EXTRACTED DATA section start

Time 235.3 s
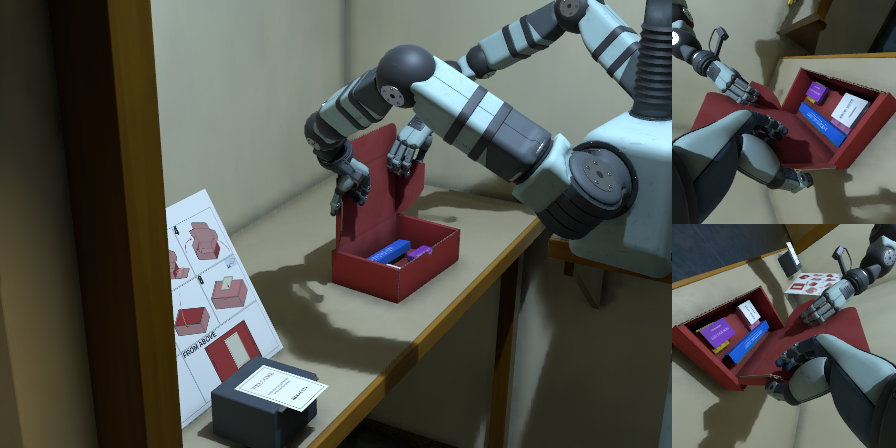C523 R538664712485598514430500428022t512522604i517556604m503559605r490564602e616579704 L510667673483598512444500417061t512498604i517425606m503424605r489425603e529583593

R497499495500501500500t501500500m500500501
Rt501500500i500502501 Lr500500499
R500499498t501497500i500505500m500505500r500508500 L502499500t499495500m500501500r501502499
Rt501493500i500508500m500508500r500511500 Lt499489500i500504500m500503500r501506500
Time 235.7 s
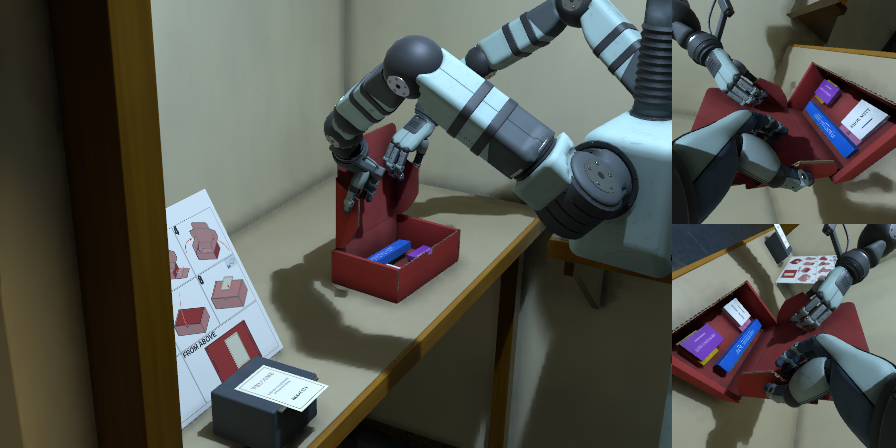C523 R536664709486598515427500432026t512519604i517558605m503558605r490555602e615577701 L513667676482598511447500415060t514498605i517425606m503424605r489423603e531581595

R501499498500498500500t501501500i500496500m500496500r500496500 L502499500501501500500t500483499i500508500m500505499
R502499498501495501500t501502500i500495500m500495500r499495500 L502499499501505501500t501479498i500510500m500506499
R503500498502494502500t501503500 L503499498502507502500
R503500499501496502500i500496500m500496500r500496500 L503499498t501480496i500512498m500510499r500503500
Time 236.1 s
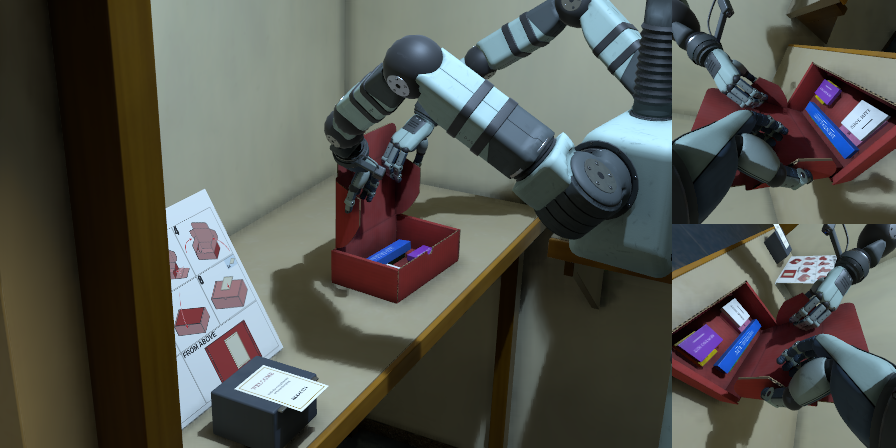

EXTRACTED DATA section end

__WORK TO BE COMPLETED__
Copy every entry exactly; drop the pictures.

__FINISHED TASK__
Time 235.3 s
C523 R538664712485598514430500428022t512522604i517556604m503559605r490564602e616579704 L510667673483598512444500417061t512498604i517425606m503424605r489425603e529583593

R497499495500501500500t501500500m500500501
Rt501500500i500502501 Lr500500499
R500499498t501497500i500505500m500505500r500508500 L502499500t499495500m500501500r501502499
Rt501493500i500508500m500508500r500511500 Lt499489500i500504500m500503500r501506500
Time 235.7 s
C523 R536664709486598515427500432026t512519604i517558605m503558605r490555602e615577701 L513667676482598511447500415060t514498605i517425606m503424605r489423603e531581595

R501499498500498500500t501501500i500496500m500496500r500496500 L502499500501501500500t500483499i500508500m500505499
R502499498501495501500t501502500i500495500m500495500r499495500 L502499499501505501500t501479498i500510500m500506499
R503500498502494502500t501503500 L503499498502507502500
R503500499501496502500i500496500m500496500r500496500 L503499498t501480496i500512498m500510499r500503500
Time 236.1 s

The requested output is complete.